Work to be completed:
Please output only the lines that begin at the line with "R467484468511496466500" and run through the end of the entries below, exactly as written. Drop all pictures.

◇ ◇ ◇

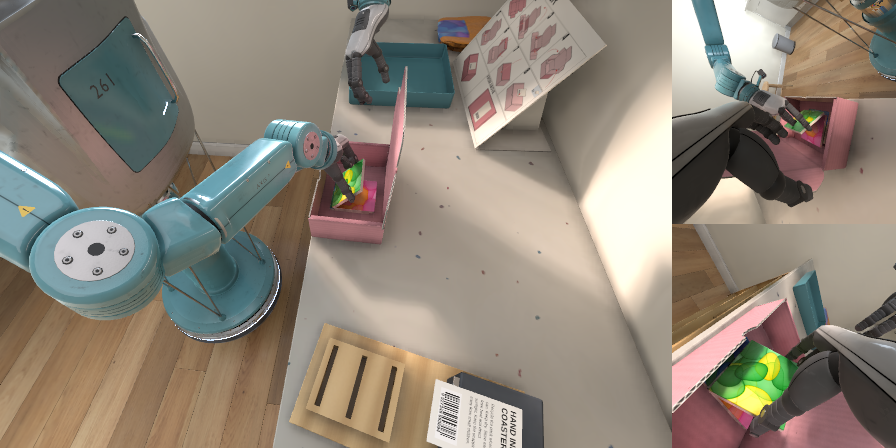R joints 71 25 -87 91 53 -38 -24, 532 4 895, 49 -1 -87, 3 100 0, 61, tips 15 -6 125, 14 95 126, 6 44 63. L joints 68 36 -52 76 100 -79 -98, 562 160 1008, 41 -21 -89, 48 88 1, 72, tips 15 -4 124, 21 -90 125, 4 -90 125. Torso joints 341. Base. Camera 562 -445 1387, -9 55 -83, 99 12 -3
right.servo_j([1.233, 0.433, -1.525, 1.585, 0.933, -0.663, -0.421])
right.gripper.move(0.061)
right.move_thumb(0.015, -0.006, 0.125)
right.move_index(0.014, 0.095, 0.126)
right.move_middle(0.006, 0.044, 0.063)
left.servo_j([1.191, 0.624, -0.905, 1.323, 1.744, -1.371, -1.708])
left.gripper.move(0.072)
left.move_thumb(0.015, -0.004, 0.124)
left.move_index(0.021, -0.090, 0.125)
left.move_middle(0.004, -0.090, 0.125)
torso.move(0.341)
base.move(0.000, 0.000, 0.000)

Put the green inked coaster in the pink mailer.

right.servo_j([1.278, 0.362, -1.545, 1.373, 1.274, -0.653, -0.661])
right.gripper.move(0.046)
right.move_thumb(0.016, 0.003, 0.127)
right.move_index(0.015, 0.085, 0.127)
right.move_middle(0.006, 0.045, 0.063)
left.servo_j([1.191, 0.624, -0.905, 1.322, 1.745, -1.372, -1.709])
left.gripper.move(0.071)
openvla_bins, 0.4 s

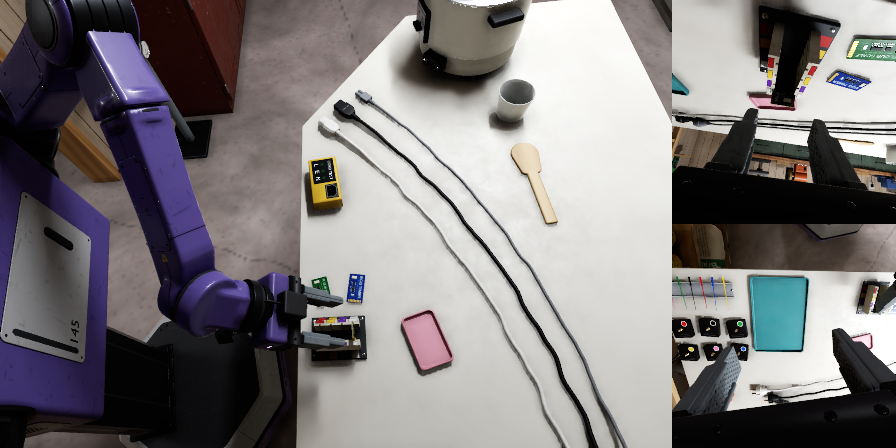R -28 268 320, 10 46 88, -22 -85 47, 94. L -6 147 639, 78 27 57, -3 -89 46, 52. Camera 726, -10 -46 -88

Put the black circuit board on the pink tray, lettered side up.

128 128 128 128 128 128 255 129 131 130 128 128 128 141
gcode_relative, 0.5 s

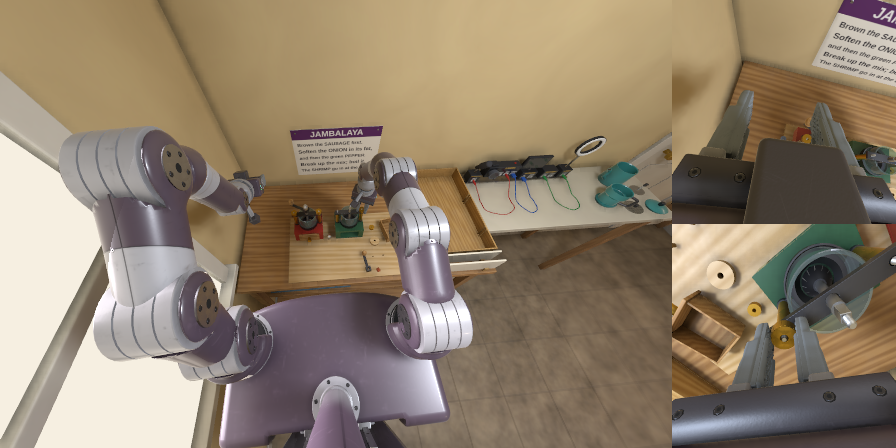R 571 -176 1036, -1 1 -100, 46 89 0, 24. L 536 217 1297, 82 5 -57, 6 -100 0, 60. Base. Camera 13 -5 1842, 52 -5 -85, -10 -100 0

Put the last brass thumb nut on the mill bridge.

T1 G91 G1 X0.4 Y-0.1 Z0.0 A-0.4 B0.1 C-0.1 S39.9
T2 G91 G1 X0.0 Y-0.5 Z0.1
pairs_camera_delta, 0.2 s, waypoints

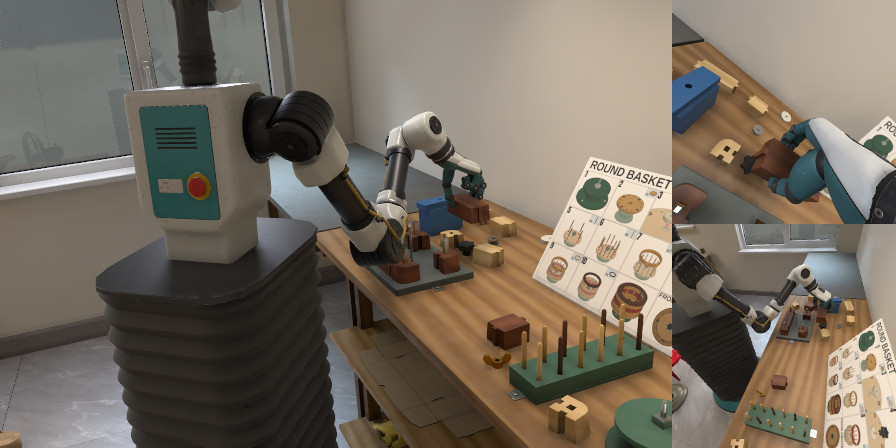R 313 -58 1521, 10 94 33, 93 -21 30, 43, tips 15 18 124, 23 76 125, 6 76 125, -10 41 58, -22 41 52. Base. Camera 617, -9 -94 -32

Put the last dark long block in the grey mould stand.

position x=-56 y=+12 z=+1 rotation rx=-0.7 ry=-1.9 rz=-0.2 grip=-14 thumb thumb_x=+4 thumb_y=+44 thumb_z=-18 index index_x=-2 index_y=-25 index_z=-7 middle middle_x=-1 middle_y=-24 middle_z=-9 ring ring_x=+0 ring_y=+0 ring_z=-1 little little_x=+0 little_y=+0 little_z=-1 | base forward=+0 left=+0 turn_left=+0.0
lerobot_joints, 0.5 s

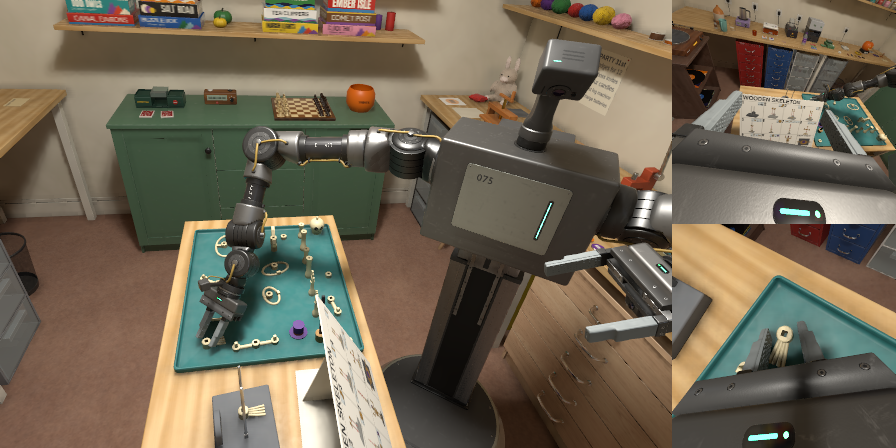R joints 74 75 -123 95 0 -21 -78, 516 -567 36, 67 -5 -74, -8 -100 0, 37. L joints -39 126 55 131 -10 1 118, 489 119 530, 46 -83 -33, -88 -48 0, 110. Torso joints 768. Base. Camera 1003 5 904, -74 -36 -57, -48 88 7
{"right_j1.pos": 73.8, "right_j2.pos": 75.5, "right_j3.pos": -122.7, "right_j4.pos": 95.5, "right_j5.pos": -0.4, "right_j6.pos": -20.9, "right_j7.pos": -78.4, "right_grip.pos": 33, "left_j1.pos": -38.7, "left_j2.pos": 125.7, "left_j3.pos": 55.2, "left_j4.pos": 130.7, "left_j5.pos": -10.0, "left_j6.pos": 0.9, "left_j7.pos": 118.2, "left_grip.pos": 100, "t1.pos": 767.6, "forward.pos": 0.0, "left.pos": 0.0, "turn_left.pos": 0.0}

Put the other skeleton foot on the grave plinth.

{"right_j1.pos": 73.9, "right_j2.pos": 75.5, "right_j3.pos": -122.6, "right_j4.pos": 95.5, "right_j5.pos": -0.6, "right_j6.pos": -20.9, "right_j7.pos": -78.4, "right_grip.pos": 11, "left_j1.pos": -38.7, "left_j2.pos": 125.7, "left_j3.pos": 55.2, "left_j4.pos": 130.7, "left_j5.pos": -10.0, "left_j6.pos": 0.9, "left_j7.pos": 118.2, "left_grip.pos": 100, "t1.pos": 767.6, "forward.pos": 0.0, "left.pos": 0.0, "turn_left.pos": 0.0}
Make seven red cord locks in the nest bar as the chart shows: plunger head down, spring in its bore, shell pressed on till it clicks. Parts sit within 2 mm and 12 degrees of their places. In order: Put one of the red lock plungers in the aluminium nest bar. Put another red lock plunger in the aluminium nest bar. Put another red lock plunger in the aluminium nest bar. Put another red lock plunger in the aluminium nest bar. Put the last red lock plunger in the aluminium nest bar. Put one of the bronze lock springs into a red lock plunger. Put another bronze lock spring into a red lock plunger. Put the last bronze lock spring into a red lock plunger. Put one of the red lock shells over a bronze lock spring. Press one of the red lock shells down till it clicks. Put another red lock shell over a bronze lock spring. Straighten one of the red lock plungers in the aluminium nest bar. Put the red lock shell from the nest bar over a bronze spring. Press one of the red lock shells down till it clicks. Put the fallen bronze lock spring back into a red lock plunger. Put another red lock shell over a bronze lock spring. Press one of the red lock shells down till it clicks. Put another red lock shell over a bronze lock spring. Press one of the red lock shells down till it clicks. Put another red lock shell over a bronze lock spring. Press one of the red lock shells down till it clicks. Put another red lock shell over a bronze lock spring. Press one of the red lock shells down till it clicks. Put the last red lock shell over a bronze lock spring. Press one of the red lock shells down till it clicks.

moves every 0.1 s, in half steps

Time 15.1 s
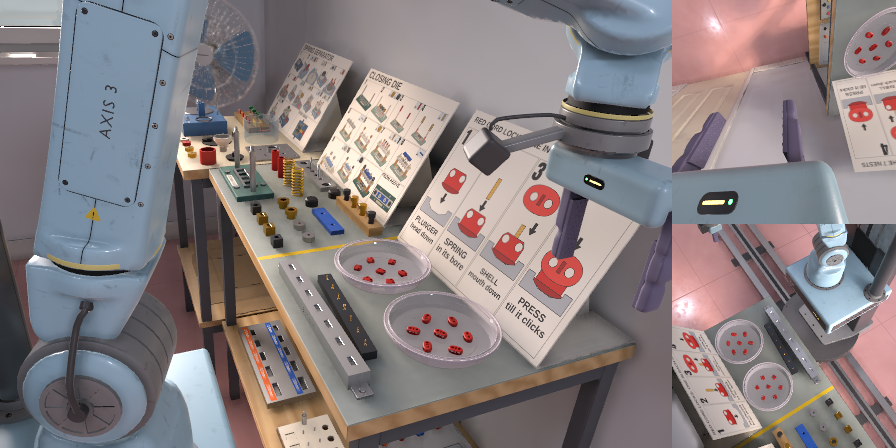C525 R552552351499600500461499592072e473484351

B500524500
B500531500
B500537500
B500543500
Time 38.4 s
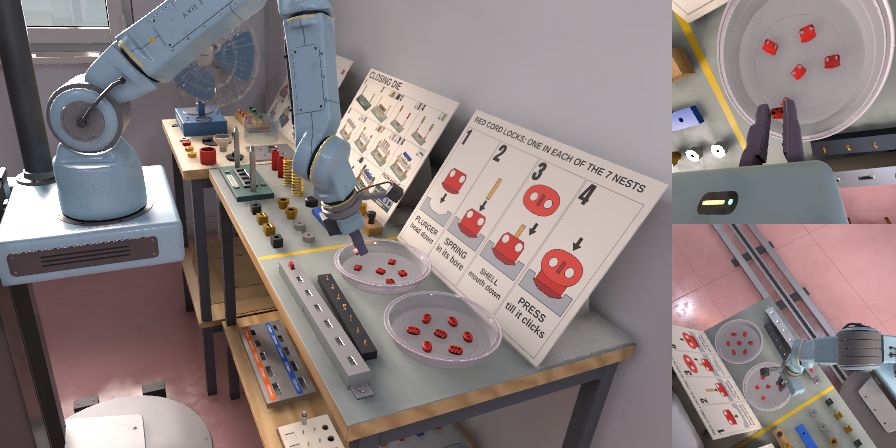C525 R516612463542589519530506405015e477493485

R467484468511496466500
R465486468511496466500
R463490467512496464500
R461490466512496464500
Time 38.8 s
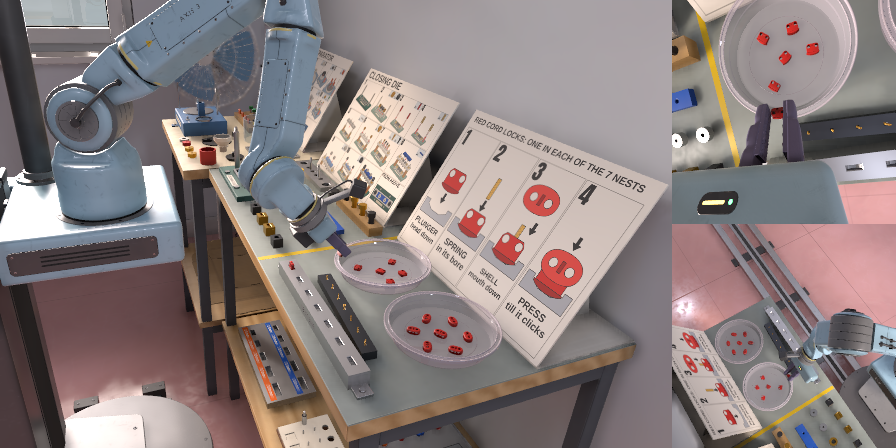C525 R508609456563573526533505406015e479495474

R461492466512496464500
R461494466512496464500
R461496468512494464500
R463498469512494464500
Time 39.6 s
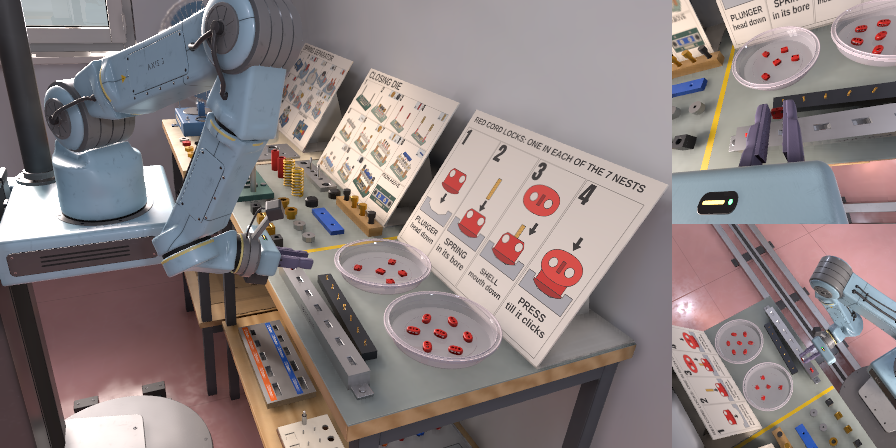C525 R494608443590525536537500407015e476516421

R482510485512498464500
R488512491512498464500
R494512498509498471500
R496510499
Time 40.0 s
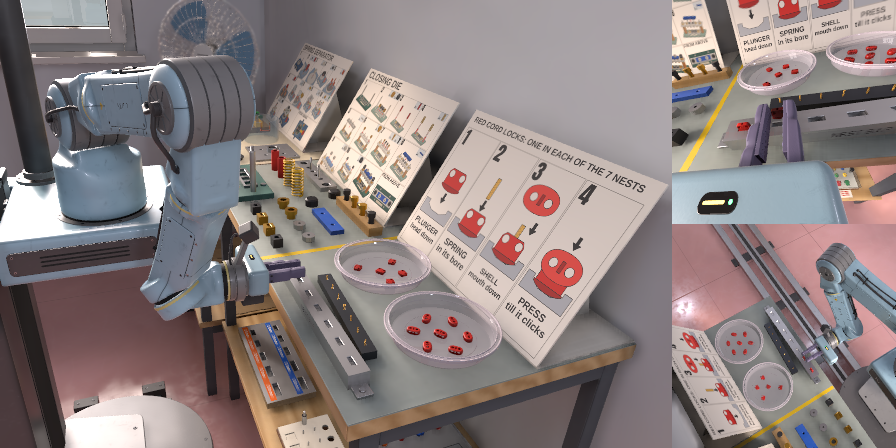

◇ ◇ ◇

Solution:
R467484468511496466500
R465486468511496466500
R463490467512496464500
R461490466512496464500
Time 38.8 s
C525 R508609456563573526533505406015e479495474

R461492466512496464500
R461494466512496464500
R461496468512494464500
R463498469512494464500
Time 39.6 s
C525 R494608443590525536537500407015e476516421

R482510485512498464500
R488512491512498464500
R494512498509498471500
R496510499
Time 40.0 s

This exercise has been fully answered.